Aufbauend auf den baulichen Bestand (u.a. Brandabschnitte mit entsprechender Abschottung sowie der erforderlichen Fluchtwege) und der bestehenden technischen Infrastruktur (Brandmeldeanlage, Sicherheitsbeleuchtung) ist aufgrund der Nutzer und dem anwesenden Personal für eine allfällige Evakuierung der organisatorische Brandschutz wesentlich bzw. entsprechend sicherzustellen. Der organisatorische Brandschutz wird in der zu erstellenden Brandschutz- und Evakuierungsordnung festgehalten und sämtlichen Mitarbeitern nachweislich zur Kenntnis gebracht, wobei das „Verhalten im Brandfall“ bei jedem Standort Fluchtwegplan vorhanden ist. Für den Feuerwehreinsatz werden im Einvernehmen mit der örtlich zuständigen Feuerwehr die bestehenden Brandschutzpläne überarbeitet und an den aktuellen Stand der Technik entsprechend TRVB 121 O angepasst.
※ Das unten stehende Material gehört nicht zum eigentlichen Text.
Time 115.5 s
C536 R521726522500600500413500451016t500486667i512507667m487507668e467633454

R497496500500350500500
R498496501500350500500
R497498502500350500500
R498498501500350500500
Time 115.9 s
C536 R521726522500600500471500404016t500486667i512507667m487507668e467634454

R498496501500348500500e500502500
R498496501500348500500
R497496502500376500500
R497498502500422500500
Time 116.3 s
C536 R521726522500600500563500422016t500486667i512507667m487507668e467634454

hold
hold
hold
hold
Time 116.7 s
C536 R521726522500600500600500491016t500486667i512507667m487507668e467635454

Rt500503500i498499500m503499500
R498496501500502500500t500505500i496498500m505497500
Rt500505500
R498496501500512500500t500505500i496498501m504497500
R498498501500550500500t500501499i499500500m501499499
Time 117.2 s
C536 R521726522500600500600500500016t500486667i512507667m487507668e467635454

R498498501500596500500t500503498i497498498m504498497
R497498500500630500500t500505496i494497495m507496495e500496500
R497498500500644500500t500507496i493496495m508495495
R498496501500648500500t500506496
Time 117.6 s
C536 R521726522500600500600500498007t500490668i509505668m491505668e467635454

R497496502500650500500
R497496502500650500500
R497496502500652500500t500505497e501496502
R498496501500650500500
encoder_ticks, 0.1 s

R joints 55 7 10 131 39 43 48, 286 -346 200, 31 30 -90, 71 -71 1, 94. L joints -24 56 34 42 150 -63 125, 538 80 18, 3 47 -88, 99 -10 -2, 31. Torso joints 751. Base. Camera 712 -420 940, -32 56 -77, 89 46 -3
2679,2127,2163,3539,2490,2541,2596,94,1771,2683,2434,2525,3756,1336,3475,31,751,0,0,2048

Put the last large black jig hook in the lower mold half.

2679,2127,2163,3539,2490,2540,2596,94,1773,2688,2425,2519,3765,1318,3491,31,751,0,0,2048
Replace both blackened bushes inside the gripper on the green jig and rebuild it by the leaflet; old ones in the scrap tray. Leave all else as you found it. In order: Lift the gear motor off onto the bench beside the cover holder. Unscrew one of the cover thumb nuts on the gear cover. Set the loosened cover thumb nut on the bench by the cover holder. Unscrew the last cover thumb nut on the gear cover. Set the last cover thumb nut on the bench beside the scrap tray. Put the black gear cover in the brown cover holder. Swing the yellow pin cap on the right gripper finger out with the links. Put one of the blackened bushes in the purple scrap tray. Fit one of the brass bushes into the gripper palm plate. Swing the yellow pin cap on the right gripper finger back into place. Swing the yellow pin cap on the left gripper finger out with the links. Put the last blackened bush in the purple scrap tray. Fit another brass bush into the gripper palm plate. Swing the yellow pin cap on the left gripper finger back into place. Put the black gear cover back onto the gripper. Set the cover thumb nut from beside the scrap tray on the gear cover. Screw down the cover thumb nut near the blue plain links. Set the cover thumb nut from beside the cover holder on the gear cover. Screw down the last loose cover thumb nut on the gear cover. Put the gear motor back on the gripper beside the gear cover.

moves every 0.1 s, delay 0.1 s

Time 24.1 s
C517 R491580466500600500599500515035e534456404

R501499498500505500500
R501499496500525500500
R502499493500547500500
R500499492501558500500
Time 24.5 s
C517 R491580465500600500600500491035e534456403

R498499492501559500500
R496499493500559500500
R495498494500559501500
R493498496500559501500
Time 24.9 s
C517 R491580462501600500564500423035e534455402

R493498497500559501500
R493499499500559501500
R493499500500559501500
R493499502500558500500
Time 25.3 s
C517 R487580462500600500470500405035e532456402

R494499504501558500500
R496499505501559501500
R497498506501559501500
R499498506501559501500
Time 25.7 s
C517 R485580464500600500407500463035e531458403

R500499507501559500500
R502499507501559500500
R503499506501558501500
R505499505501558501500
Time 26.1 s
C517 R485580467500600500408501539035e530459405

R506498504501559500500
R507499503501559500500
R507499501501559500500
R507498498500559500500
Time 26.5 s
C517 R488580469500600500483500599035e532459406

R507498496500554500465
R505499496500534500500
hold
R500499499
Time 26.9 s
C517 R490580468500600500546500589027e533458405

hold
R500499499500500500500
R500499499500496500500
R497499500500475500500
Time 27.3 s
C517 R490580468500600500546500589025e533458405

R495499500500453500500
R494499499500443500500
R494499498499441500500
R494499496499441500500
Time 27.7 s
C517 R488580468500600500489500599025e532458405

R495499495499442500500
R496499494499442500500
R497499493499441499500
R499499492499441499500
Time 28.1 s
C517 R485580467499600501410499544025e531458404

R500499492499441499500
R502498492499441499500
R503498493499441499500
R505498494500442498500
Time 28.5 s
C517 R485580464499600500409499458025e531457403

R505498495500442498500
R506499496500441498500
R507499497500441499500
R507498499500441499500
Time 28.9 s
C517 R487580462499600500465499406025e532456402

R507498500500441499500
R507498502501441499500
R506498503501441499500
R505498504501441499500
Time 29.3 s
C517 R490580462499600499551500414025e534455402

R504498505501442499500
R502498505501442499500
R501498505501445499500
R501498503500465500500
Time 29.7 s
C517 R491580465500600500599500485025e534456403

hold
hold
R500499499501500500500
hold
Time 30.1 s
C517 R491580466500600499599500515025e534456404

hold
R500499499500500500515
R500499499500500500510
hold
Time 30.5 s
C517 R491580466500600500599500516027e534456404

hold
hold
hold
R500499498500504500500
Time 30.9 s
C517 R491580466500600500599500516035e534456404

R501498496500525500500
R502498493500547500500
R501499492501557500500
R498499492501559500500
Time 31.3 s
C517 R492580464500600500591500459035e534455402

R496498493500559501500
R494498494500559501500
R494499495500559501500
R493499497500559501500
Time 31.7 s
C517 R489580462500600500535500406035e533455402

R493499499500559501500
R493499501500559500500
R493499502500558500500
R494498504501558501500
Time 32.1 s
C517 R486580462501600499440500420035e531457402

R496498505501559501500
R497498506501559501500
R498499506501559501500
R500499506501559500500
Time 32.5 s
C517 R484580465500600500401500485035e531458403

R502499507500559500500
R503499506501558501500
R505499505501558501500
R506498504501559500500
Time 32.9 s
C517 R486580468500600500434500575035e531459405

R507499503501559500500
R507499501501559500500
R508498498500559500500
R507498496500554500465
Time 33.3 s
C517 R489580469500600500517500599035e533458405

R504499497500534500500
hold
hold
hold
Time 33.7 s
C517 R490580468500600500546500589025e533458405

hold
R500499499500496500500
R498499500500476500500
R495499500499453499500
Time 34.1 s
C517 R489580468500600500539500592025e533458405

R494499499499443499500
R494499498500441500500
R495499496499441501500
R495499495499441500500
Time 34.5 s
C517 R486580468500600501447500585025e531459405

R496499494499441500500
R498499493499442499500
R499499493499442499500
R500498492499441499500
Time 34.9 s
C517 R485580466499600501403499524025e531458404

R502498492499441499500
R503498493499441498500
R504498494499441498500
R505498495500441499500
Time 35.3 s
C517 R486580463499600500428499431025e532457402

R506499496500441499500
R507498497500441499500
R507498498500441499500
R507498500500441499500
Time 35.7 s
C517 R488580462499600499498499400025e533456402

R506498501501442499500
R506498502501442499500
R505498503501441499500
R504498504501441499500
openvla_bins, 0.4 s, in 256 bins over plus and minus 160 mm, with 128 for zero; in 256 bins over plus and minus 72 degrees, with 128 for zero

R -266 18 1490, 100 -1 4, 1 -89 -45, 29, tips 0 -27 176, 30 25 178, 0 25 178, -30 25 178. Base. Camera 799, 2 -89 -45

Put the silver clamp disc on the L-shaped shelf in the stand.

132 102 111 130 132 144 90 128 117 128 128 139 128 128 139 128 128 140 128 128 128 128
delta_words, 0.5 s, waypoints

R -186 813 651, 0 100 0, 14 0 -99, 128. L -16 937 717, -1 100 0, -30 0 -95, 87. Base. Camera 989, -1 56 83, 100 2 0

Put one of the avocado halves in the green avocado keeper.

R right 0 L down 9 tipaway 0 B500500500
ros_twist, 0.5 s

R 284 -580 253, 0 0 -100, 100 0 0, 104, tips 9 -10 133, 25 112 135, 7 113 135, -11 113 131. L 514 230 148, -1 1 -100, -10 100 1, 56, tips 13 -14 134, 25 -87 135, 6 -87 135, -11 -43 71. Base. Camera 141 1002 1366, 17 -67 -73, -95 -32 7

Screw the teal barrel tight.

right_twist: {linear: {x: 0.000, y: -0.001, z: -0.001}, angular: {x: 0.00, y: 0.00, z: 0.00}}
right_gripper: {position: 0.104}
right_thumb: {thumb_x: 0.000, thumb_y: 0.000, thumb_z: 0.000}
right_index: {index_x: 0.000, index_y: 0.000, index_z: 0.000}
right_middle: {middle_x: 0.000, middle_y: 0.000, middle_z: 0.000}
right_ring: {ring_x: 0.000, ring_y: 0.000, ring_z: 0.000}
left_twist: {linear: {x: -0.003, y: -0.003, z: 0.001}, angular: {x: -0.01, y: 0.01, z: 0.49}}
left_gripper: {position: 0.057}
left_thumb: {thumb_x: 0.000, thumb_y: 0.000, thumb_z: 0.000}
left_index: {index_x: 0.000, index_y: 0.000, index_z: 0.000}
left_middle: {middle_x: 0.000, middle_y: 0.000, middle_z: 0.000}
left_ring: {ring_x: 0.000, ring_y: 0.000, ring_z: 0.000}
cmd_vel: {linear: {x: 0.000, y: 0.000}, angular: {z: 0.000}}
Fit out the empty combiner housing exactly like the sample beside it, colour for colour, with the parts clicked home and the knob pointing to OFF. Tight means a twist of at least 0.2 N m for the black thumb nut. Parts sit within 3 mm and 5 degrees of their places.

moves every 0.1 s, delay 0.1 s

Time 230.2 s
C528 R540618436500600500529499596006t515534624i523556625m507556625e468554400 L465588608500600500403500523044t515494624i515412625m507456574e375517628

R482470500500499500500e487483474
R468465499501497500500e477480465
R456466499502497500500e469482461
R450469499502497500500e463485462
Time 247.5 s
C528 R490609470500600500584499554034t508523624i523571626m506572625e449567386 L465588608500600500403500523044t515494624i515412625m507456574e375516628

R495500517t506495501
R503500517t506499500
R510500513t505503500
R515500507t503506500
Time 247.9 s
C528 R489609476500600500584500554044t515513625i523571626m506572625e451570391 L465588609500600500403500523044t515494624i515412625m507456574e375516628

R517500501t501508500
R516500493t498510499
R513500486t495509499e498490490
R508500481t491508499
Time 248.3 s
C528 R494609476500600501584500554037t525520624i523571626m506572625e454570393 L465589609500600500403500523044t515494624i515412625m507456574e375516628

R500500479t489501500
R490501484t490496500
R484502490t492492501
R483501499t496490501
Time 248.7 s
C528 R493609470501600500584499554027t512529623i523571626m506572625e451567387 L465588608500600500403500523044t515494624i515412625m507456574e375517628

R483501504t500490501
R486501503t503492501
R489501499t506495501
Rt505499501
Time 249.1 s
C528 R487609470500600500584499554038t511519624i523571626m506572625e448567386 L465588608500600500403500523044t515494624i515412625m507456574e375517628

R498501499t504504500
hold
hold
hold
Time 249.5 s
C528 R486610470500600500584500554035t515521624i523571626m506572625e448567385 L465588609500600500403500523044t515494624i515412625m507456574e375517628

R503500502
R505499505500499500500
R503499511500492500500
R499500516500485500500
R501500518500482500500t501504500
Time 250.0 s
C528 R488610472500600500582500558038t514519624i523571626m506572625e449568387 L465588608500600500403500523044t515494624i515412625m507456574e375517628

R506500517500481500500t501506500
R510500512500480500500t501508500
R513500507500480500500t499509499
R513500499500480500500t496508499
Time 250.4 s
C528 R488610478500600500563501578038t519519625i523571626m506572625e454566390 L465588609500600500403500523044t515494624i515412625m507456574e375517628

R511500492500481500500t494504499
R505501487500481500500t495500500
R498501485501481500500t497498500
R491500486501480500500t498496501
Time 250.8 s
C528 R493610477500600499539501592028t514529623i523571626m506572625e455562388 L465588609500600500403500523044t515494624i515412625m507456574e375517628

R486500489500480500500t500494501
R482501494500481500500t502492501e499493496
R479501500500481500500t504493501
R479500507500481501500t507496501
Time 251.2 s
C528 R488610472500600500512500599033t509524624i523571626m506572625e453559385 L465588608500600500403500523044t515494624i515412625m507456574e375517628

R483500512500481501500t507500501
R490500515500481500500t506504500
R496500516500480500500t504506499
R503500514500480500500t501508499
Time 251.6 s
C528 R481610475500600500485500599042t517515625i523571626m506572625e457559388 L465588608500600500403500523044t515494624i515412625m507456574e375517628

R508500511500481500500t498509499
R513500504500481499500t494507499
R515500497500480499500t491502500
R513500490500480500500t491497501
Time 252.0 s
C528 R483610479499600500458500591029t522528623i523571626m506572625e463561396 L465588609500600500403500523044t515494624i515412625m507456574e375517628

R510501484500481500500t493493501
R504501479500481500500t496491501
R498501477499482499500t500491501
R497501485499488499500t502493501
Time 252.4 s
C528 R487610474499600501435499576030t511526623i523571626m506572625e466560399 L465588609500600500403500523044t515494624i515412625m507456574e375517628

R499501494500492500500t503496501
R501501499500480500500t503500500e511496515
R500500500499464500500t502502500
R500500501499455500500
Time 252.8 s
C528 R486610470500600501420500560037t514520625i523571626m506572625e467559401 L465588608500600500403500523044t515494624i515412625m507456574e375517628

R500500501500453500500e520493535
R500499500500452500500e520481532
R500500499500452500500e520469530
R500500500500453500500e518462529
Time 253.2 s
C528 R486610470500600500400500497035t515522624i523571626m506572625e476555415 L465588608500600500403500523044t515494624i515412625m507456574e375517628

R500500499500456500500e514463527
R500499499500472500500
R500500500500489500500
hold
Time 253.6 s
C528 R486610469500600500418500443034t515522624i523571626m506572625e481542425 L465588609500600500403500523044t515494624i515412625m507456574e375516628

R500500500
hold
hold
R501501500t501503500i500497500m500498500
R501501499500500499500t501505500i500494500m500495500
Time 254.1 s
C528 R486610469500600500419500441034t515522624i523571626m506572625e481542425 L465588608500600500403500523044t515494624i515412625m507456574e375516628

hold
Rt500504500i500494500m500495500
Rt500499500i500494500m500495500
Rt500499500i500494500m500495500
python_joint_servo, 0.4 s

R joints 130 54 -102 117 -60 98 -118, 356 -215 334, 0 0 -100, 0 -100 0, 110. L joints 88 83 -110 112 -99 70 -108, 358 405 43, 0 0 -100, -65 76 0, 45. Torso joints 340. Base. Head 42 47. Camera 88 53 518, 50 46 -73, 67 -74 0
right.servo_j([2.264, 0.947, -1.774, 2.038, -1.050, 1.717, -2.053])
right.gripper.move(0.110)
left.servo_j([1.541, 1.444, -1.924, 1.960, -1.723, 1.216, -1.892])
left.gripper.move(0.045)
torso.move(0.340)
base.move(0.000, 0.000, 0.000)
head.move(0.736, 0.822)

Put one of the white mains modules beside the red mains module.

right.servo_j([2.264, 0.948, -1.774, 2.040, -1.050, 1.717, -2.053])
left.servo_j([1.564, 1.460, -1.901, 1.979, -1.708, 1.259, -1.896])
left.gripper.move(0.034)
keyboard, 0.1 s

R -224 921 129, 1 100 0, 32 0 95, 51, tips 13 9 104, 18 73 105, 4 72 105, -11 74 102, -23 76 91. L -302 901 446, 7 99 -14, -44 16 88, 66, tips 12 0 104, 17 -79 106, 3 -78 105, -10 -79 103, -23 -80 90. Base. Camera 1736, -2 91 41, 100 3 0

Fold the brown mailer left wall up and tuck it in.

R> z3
Das Bauvorhaben stellt aufgrund des Bestandes und der Nutzung eine Herausforderung im Brandfall dar und sind die Schutzziele für den sicherzustellenden Personenschutz- und Sachwertschutz entsprechend zu berücksichtigen, um einen sinnvollen und im Brandfall funktionierenden Brandschutz aufbauend auf den Bestand zu gewährleisten. Da der Brandschutz eine Querschnittsmaterie darstellt können sinnvolle Lösungen im Bestand (insbesonders in der Organisation) nur gemeinsam erarbeitet werden, sodass im Ernstfall entsprechende Maßnahmen getroffen werden.

Wir freuen uns auf die Bearbeitung dieses spannenden Projektes!